## Tutorial

In this section we want to create an example project to explore some of the most important functions of Rocs. The goal is to create a graph and a script that illustrates a simple 2-approximate algorithm for the minimum vertex cover problem. The minimum vertex cover problem is the problem to find a subset of graph nodes C of minimal size such that each graph edge is connected to at least one node in C. This problem is known to be NP-hard and we want to illustrate how to find an approximation of factor 2 by computing a matching in the given graph.

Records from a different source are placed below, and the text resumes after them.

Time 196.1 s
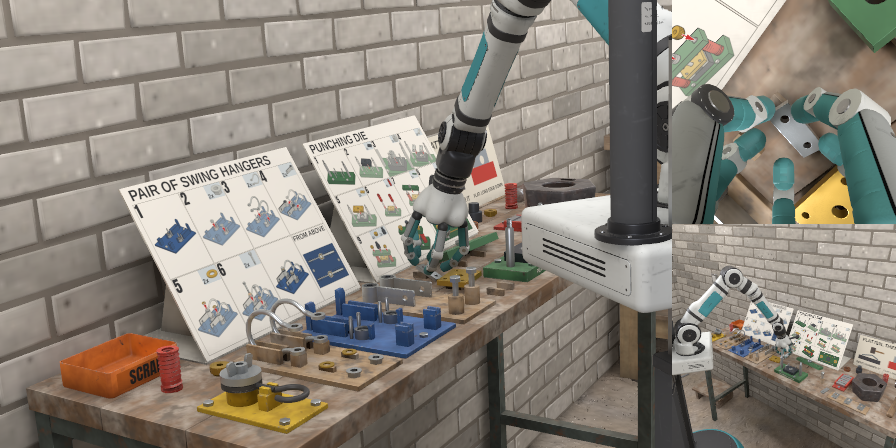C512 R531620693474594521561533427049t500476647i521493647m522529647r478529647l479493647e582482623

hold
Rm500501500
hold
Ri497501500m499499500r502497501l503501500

Our goal is to visualize the relationship of the matching and the minimum vertex cover. For this, we want to specify two edge types, one to display matching edges and one type to display "ordinary" edges, as well as two node types that we use to distinguish nodes contained in C and those not contained in C.

### Generating the Graph

For creating the graph, we use a default graph generator provided by Rocs. This can be found in the main menu at Graph DocumentToolsGenerate Graph. There, we select a Random Graph with 30 nodes, 90 edges, and with seed 1 (the seed is the starting seed for the random graph generator; using the same seed multiple times results in same and reproducible graphs).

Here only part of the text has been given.